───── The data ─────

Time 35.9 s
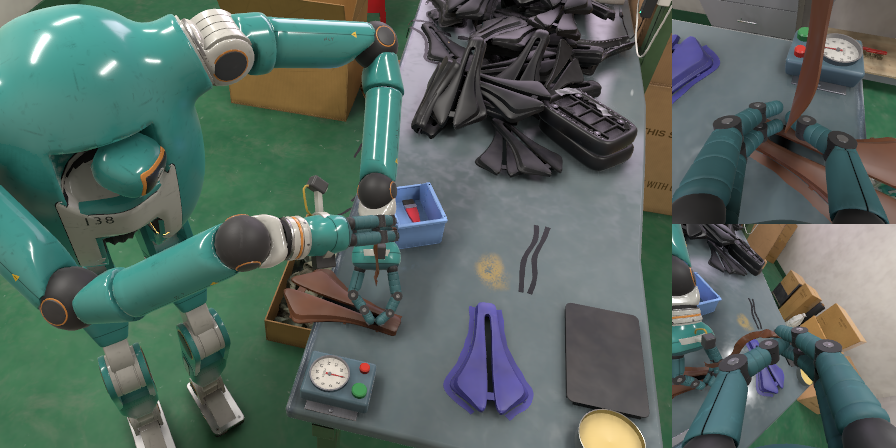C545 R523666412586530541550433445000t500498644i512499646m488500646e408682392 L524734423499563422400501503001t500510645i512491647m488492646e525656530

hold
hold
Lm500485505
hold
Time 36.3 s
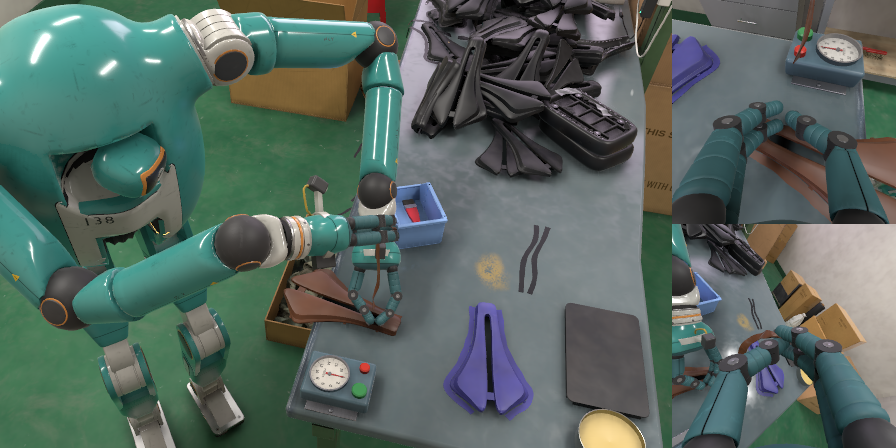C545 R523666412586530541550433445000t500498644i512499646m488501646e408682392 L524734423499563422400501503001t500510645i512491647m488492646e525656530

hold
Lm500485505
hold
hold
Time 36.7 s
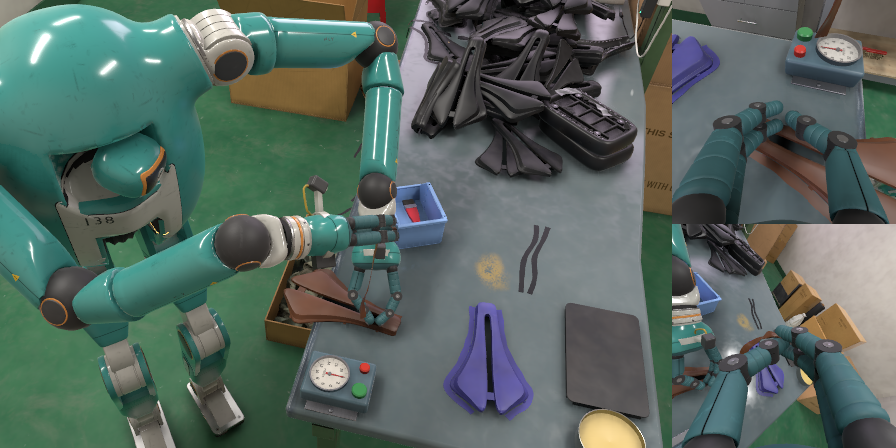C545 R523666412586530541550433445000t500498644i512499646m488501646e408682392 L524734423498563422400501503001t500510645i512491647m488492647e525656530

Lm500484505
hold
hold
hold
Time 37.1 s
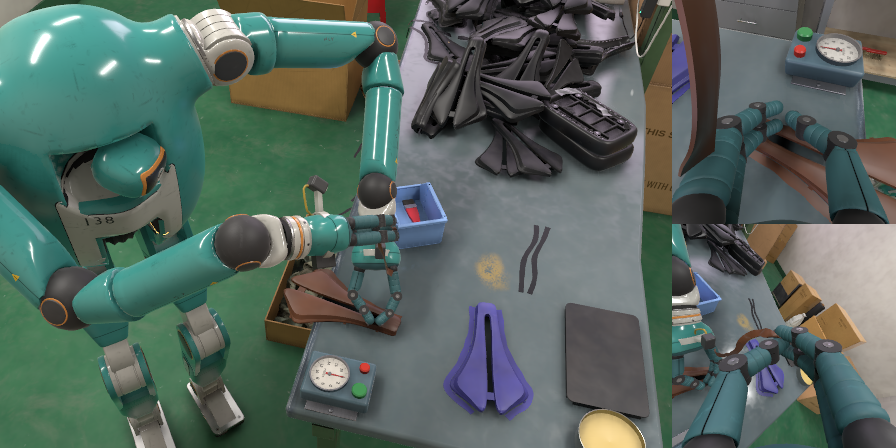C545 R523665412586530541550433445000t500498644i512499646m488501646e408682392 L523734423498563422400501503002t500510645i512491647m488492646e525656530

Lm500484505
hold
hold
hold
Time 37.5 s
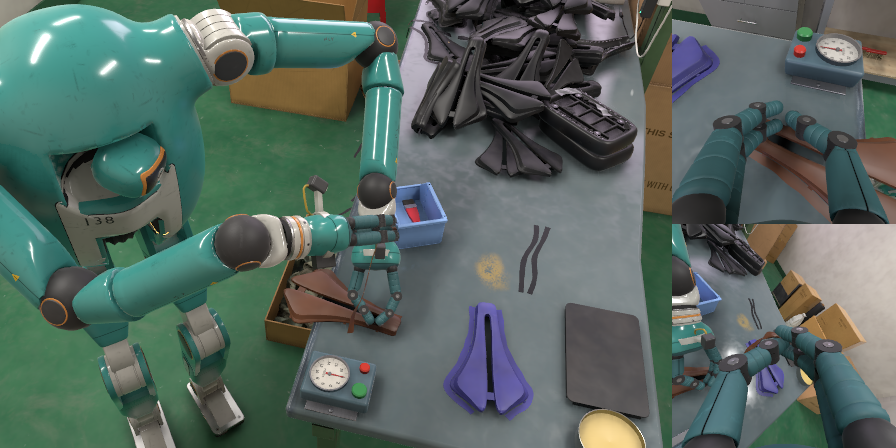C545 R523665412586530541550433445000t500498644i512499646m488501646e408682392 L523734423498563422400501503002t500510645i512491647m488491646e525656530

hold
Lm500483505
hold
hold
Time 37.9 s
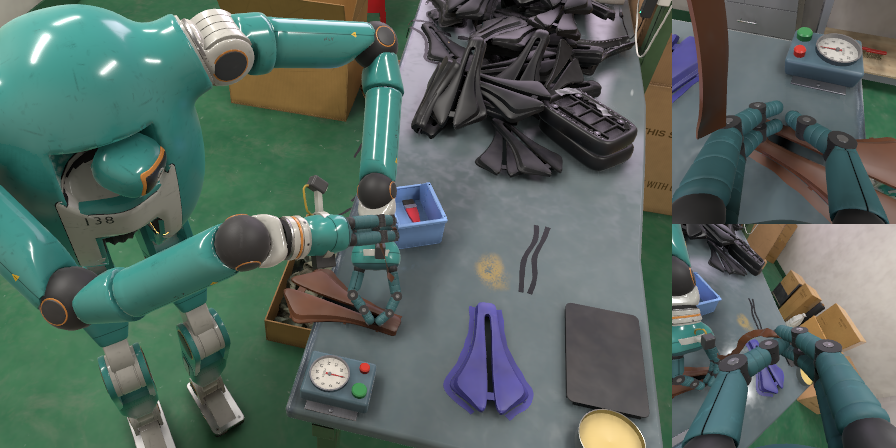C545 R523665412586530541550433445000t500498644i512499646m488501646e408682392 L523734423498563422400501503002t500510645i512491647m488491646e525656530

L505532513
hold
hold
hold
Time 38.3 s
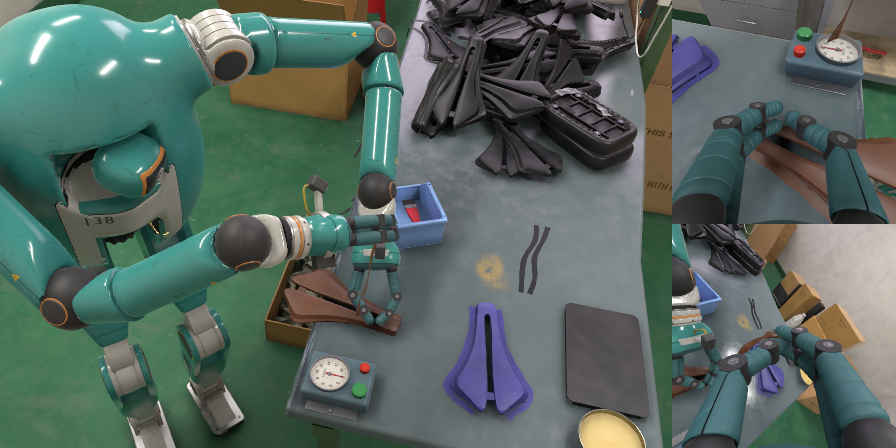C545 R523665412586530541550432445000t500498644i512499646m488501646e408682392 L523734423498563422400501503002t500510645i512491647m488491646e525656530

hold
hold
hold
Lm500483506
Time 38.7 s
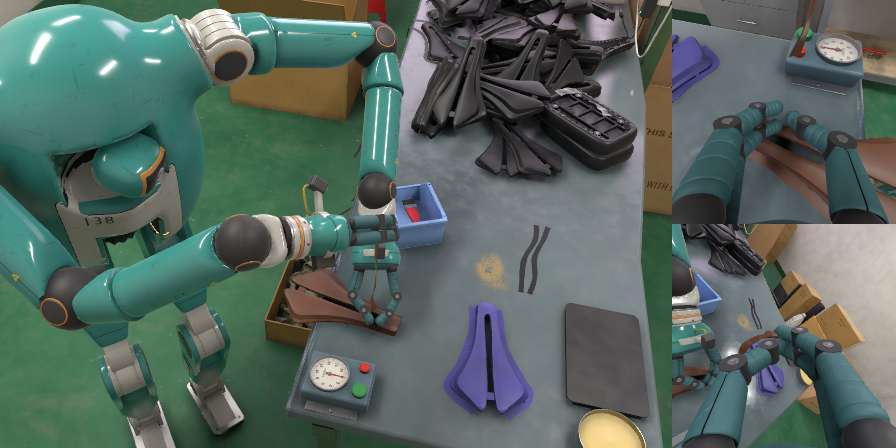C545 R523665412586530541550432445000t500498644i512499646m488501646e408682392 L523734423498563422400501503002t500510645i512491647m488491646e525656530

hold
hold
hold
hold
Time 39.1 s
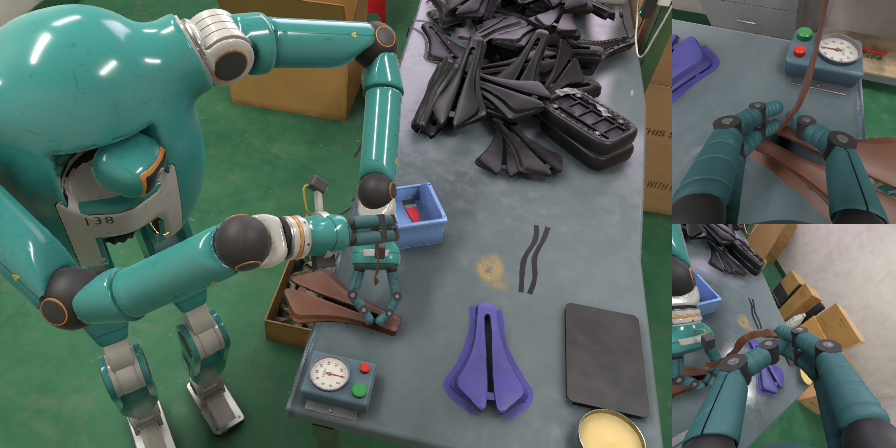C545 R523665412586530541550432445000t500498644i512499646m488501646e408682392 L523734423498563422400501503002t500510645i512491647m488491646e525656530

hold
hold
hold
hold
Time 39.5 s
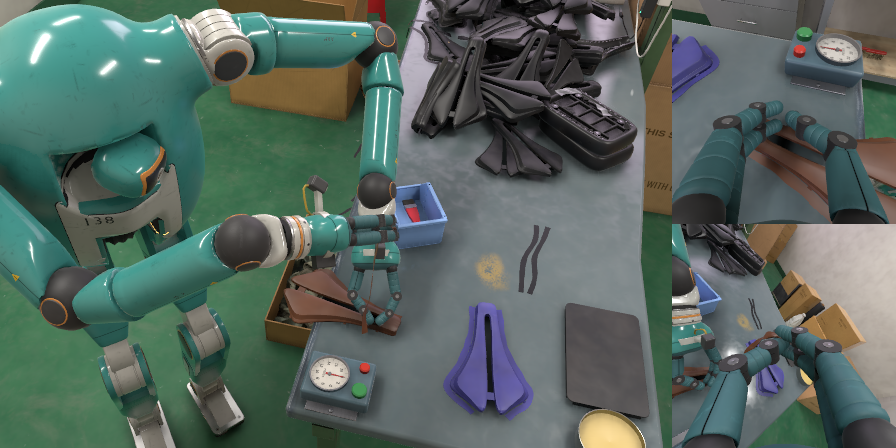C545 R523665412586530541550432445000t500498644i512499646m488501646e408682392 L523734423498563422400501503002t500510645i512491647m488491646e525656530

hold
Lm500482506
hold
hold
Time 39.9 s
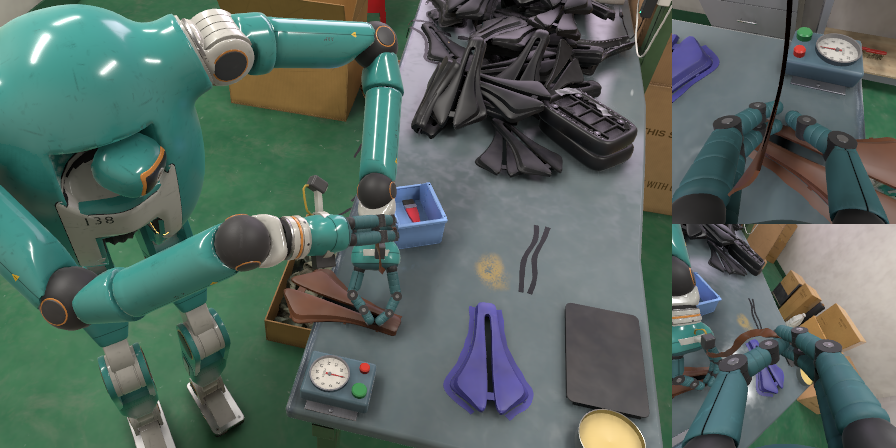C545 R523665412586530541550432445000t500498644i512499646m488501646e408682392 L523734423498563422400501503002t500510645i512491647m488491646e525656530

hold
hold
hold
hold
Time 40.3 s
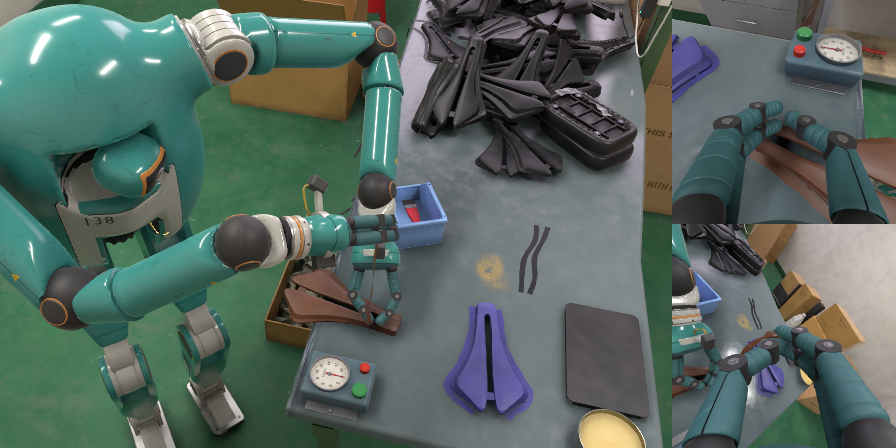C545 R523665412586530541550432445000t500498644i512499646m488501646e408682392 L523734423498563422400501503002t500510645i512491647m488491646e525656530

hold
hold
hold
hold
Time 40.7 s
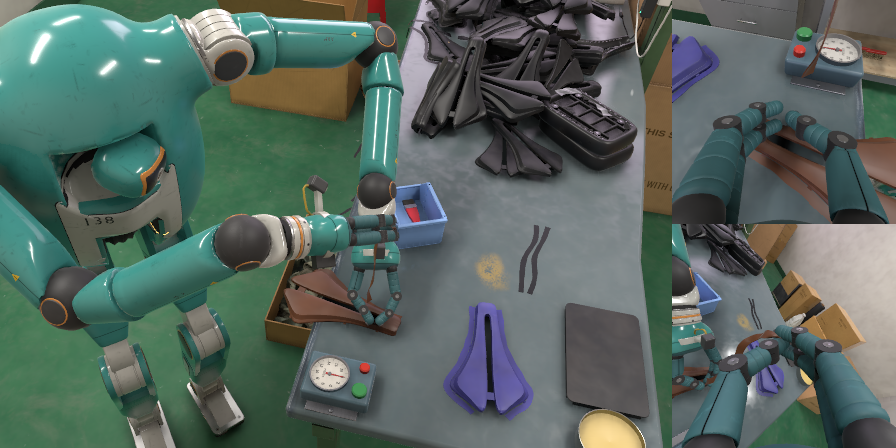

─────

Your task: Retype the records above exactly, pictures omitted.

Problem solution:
Time 35.9 s
C545 R523666412586530541550433445000t500498644i512499646m488500646e408682392 L524734423499563422400501503001t500510645i512491647m488492646e525656530

hold
hold
Lm500485505
hold
Time 36.3 s
C545 R523666412586530541550433445000t500498644i512499646m488501646e408682392 L524734423499563422400501503001t500510645i512491647m488492646e525656530

hold
Lm500485505
hold
hold
Time 36.7 s
C545 R523666412586530541550433445000t500498644i512499646m488501646e408682392 L524734423498563422400501503001t500510645i512491647m488492647e525656530

Lm500484505
hold
hold
hold
Time 37.1 s
C545 R523665412586530541550433445000t500498644i512499646m488501646e408682392 L523734423498563422400501503002t500510645i512491647m488492646e525656530

Lm500484505
hold
hold
hold
Time 37.5 s
C545 R523665412586530541550433445000t500498644i512499646m488501646e408682392 L523734423498563422400501503002t500510645i512491647m488491646e525656530

hold
Lm500483505
hold
hold
Time 37.9 s
C545 R523665412586530541550433445000t500498644i512499646m488501646e408682392 L523734423498563422400501503002t500510645i512491647m488491646e525656530

L505532513
hold
hold
hold
Time 38.3 s
C545 R523665412586530541550432445000t500498644i512499646m488501646e408682392 L523734423498563422400501503002t500510645i512491647m488491646e525656530

hold
hold
hold
Lm500483506
Time 38.7 s
C545 R523665412586530541550432445000t500498644i512499646m488501646e408682392 L523734423498563422400501503002t500510645i512491647m488491646e525656530

hold
hold
hold
hold
Time 39.1 s
C545 R523665412586530541550432445000t500498644i512499646m488501646e408682392 L523734423498563422400501503002t500510645i512491647m488491646e525656530

hold
hold
hold
hold
Time 39.5 s
C545 R523665412586530541550432445000t500498644i512499646m488501646e408682392 L523734423498563422400501503002t500510645i512491647m488491646e525656530

hold
Lm500482506
hold
hold
Time 39.9 s
C545 R523665412586530541550432445000t500498644i512499646m488501646e408682392 L523734423498563422400501503002t500510645i512491647m488491646e525656530

hold
hold
hold
hold
Time 40.3 s
C545 R523665412586530541550432445000t500498644i512499646m488501646e408682392 L523734423498563422400501503002t500510645i512491647m488491646e525656530

hold
hold
hold
hold
Time 40.7 s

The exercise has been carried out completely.